A staff member handles AstraZeneca COVID-19 vaccines stored at the Hovedstaden Region Vaccine Center, Copenhagen, Denmark, on February 11, 2021. Ritzau Scanpix / Liselotte Sabroe via REUTERS
Denmark said on Thursday it had not yet decided what to do with AstraZeneca’s remaining COVID-19 vaccines (AZN.L) after a senior World Health Organization figure suggested the Nordic country would share them with other nations.
This week, Denmark became the first country to stop using the AstraZeneca vaccine as European officials investigate reports of rare blood clots combined with a low platelet count that occurred in Europe and Britain. Read more
The decision has sparked debate in Denmark over what to do with vaccines.
Opposition parties argue that the authorities should still make the shot available to Danes willing to take it. The government has asked health authorities to examine this option.

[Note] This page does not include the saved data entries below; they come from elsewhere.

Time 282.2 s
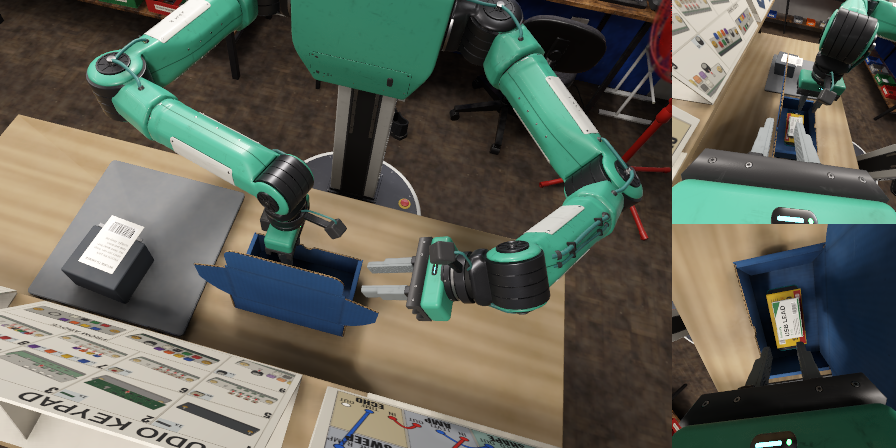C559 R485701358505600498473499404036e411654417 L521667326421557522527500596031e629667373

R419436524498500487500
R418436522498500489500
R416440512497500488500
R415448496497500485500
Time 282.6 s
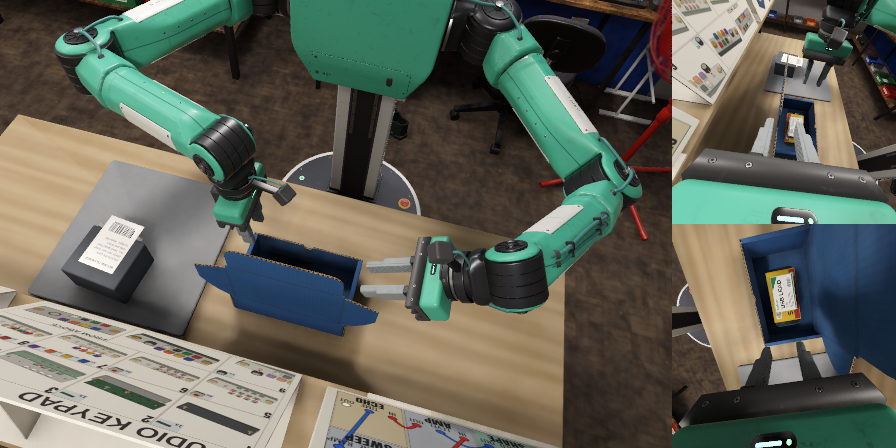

Denmark currently has just over 200,000 vaccines, but will receive 3.5 million according to previous agreements, the State Serum Institute told Reuters.
“The government has not yet decided what to do with the vaccines purchased AstraZeneca,” the Danish Ministry of Health said in an email to Reuters.
The Norwegian government said on Thursday that it will take longer to assess whether use of the AstraZeneca vaccine is resumed or stopped altogether. Read more
The WHO, which along with Britain and the European Medicines Agency (EMA) continues to recommend shooting AstraZeneca as the benefits outweigh the risks, has been pressuring countries not to hoard vaccines they are not using.
World Bank President David Malpass on Thursday called on countries to bring their “excessive” doses of COVID-19 vaccines to low-income countries.
To date, most vaccines distributed worldwide have been targeted at richer countries.
“I understand that Denmark’s foreign ministry is ready for, or is already looking at options for, sharing AstraZeneca vaccines with other countries,” Hans Kluge, WHO’s director in Europe, told reporters on Thursday after conversations with the director of the Danish Health Authority, Soren Brostrom.
Lithuanian Prime Minister Ingrida Simonyte said her country would gladly take the shots: “We still have fewer vaccines than people who want to be vaccinated. Therefore, Lithuania has been willing to take so many doses of Astra. Zeneca, as Denmark is willing to share “.